Similarly, positional arguments are also easy. You should never have more than a few of those anyway, so just write an __init__ that calls the base __init__ with them as keywords. Again, it's much simpler and more straightforward than the alternatives.

I wish that the object base class provided this behavior; it sure would make it the "obvious" way to do things. Unfortunately, I don't think it can be added without breaking code that works now, so it likely won't be until Python 3.0 that it'll appear, assuming that Guido agrees this is the One Obvious Way. (Jython already believes this, and interprets keyword arguments to Java object constructors as a request to set properties on the created object.)

Comment on Reducing boilerplate code in __init__
by Phillip J. Eby

Comments:

I'm not sure exactly what you are proposing or backing; if you want to, say, follow this up with a blog post of your own on the issue, I'm sure that would be interesting.

Anyway, I think what you mean is that the default __init__ should always act like this:

class Foo(object):
    def __init__(self, **kw):
        for name, value in kw.items(): setattr(self, name, value)

And, of course, self.__dict__.update(kw) is a horrible hack that bypasses descriptors and shouldn't be seen as a decent way to implement any of this (I note this because it's often offered up -- an example of one of the Bad Ideas about how to deal with this problem).

Of course, there are many places where you really need clever descriptors to make this work right, if you propose that it replace all of __init__ (at least all the attribute-setup portion of that function -- it's overboard to say that all possible initialization code could be removed).

For an instance of where this becomes complicated, I was just writing some code today:

class Site(object):
    def __init__(self, htdocs, conf_dir=None):
        self.htdocs = htdocs
        self.conf_dir = conf_dir or htdocs

I.e., conf_dir defaults to htdocs, and of course you can't resolve that default in the class definition. So you need a special decorator that forwards .conf_dir to .htdocs when you haven't given an explicit conf_dir. This is slightly different semantics, but in most cases it's equivalent. I'd actually be surprised if PEAK didn't already have some binding option to do this. But some patterns of initialization won't exist. So when that happens you'd have to write something like this:

class forwarding_attr(object):
    def __init__(self, forwarded): # I want a positional argument here,
                                   # so I need __init__ anyway!
        self.forwarded = forwarded
        self.private_attr = forwarded + '_explicit'
    def __get__(self, obj, type=None):
        return getattr(obj, self.private_attr, getattr(obj, self.forwarded))
    def __set__(self, obj, value):
        setattr(obj, self.private_attr, value)

class Site(object):
    htdocs = Attr()
    conf_dir = forwarding_attr('htdocs')

The private_attr thing is dumb, and I wrote about that before -- I think PEAK has an answer to that, but there's no convention for it, and it regularly annoys me.

Anyway, I'll know what forwarding_attr is.
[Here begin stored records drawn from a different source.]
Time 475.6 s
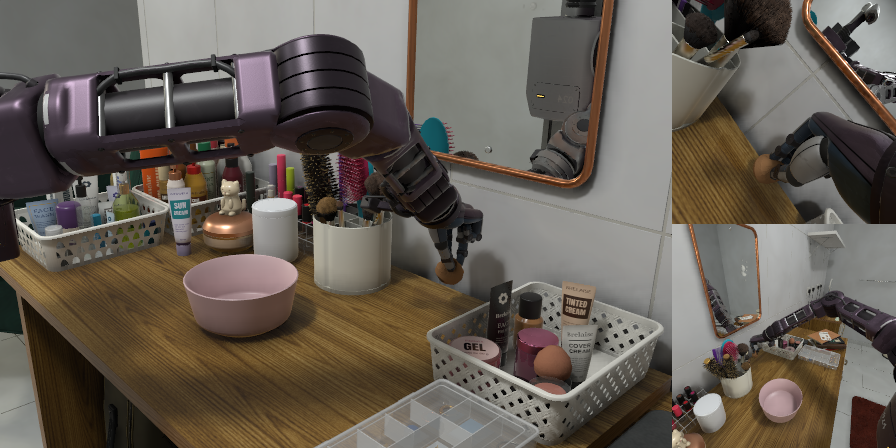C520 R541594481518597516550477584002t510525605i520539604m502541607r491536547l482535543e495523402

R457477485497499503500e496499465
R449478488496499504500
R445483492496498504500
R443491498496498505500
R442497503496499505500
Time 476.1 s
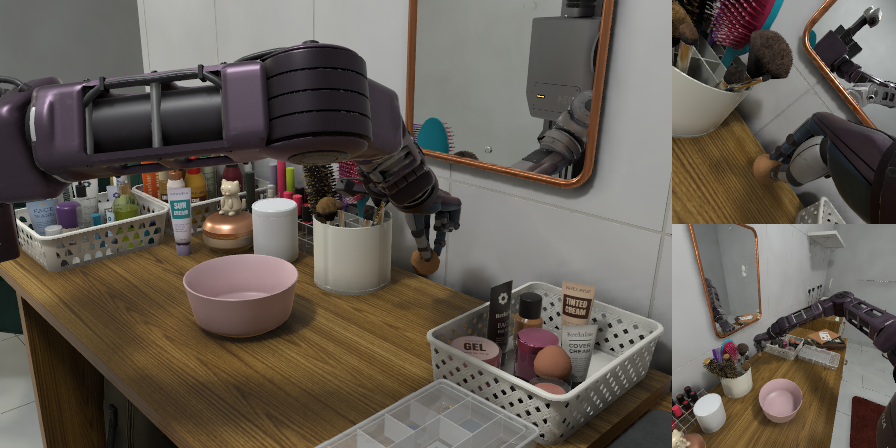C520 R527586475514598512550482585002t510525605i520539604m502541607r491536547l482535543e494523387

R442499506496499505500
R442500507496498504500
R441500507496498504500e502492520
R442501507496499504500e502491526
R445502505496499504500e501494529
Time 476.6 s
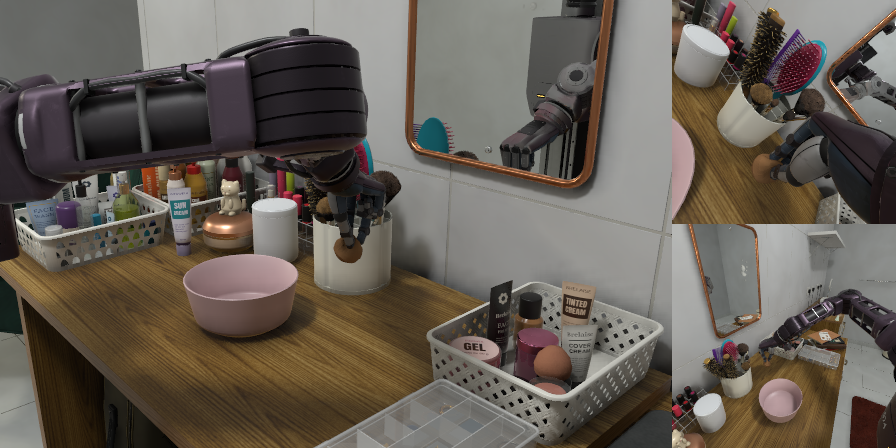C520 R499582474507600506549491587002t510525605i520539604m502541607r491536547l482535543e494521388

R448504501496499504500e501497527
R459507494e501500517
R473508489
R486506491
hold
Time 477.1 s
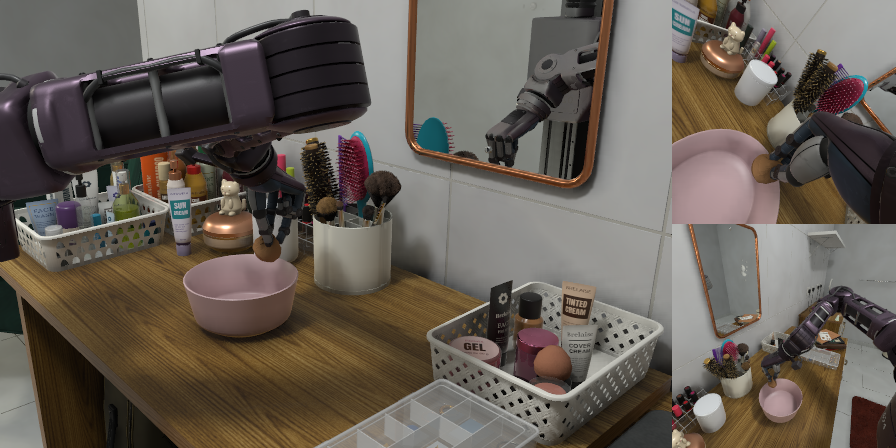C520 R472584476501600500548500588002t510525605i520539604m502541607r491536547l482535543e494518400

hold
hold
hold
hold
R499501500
And I can describe it easily enough in a docstring or whatever. But it's not transparent; I have a hard time justifying how it is better than self.conf_dir = conf_dir or htdocs. It's not even significantly shorter, though it is declarative and introspectable.
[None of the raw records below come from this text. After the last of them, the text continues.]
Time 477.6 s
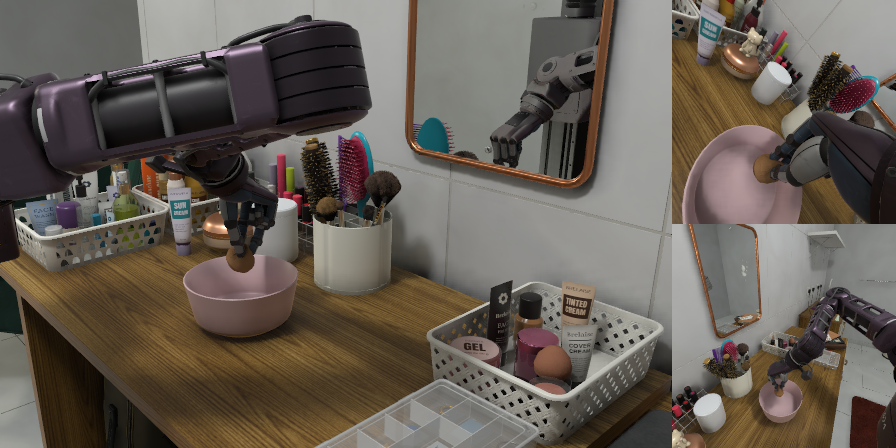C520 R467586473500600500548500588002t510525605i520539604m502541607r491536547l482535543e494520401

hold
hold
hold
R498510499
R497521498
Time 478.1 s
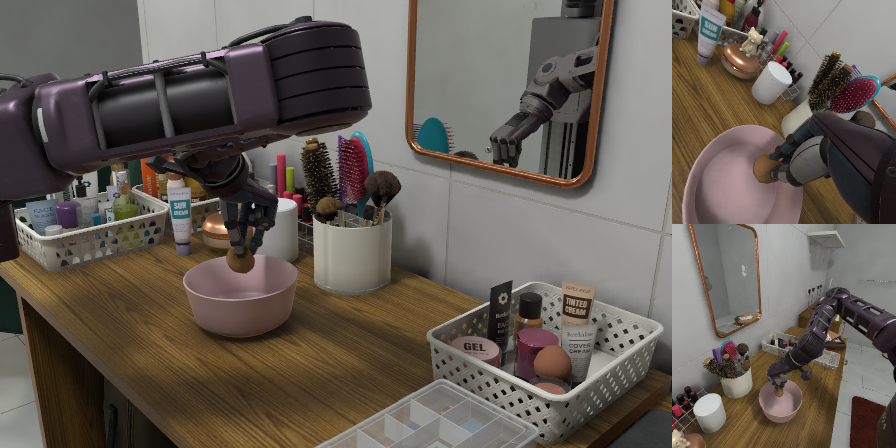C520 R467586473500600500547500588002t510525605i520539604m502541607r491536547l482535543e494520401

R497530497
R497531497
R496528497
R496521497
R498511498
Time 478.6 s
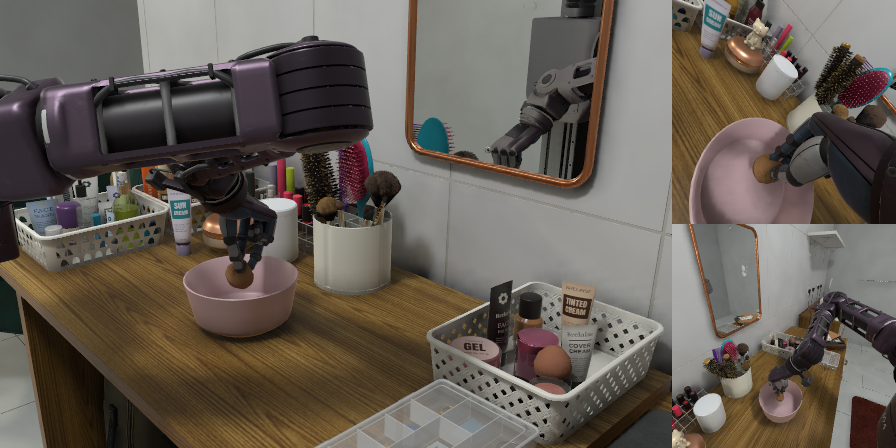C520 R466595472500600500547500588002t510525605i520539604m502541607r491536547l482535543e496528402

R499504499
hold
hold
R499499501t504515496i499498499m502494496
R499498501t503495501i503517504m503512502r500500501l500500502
I think this sort of thing would appeal to me if I committed to the style. But I have a hard time committing. I also have a hard time asking other people to commit to this style -- and I am highly reluctant to commit to something that I'm not willing to advocate that everyone use. And everyone has to understand this, because it's not a bit of implementation you can encapsulate -- it's a whole different way of thinking about object instantiation, and effects the language significantly. So, these are the reasons that high-level declarative extensions to Python worry me, even though I understand the motivation, and I can certainly see how it could be useful.

# Ian Bicking

"""This is slightly different semantics, but in most cases it's equivalent. I'd actually be surprised if PEAK didn't already have some binding option to do this."""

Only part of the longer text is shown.